The Healthy Dead
- First edition cover
- Author: Steven Erikson
- Cover artist: Edward Miller
- Language: English
- Series: The Tales of Bauchelain and Korbal Broach
- Genre: Fantasy, Novel
- Publisher: PS Publishing, Night Shade Books
- Publication date: 1 April 2004
- Publication place: United Kingdom, United States
- Media type: Print (Hardback & Paperback)
- Pages: 150 p. (Night Shade edition)
- ISBN: 1-904619-08-8 (PS Publishing), ISBN 1597800066 (Nightshade)
- OCLC: 64393622
- Preceded by: Blood Follows
- Followed by: The Lees Of Laughter's End (2007)

= The Healthy Dead =

2004 novella by Steven Erikson

The Healthy Dead is a novella by Canadian author Steven Erikson, set in the world of his Malazan Book of the Fallen epic fantasy series. It continues the story line of Bauchelain, Korbal Broach and Emancipor Reese, three characters who had a cameo appearance in the novel Memories of Ice and were the focus for the previous novella, Blood Follows.

The novella was published in the United Kingdom by PS Publishing in 2004, and in the United States by Night Shade Books in December 2005.

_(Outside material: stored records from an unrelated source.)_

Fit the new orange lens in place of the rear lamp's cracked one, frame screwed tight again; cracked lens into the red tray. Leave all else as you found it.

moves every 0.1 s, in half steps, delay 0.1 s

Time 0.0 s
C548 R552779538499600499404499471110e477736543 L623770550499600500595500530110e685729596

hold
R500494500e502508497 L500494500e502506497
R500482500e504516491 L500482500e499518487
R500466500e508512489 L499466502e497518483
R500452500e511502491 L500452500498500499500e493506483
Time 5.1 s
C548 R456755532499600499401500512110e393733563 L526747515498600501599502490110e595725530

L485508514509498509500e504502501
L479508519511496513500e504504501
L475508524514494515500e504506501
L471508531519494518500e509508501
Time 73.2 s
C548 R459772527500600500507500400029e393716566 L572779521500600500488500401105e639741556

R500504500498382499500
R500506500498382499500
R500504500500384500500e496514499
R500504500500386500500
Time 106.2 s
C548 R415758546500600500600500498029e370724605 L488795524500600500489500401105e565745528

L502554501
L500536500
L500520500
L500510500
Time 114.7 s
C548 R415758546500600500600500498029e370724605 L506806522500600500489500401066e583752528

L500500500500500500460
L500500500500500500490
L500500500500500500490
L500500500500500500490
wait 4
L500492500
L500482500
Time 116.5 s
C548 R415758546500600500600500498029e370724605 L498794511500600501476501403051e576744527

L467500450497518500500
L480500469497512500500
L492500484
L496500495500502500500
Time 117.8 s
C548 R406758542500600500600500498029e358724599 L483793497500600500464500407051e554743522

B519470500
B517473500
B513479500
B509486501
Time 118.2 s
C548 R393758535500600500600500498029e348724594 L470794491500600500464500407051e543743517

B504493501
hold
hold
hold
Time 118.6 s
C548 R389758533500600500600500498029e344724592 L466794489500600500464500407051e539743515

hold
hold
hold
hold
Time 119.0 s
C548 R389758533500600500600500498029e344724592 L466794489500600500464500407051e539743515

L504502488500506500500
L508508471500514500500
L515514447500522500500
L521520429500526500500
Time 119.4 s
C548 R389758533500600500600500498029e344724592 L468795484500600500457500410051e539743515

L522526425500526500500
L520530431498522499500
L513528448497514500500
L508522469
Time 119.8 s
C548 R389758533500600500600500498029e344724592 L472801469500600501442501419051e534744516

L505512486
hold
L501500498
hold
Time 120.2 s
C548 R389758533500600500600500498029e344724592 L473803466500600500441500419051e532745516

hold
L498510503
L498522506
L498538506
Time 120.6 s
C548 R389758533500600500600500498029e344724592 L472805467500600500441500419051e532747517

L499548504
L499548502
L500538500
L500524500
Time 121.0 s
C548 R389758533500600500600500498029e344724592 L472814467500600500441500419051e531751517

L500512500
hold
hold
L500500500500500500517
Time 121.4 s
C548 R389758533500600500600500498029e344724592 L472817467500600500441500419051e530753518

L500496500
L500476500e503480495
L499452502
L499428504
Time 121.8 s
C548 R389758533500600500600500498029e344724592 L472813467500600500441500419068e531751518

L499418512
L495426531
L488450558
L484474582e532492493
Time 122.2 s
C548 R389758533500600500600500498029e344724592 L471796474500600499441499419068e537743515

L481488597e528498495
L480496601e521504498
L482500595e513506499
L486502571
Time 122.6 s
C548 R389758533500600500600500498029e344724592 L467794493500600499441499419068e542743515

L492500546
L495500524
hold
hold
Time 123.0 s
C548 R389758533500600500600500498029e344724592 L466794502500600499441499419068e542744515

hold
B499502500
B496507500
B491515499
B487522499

The follow-up to The Healthy Dead is The Lees Of Laughter's End, also published by PS Publishing in 2007. The follow-up novella actually takes place in a gap of time between the end of Blood Follows and the beginning of The Healthy Dead, although it was written later.

==Plot (Publisher's Summary)==

The city of Quaint's zeal for goodness can be catastrophic, and no one knows this better than Bauchelain and Korbal Broach, two stalwart champions of all things bad. The homicidal necromancers—and their substance-addled manservant, Emancipor Reese—find themselves ensnared in a scheme to bring goodness into utter ruination. Sometimes you must bring down civilization... in the name of civilization.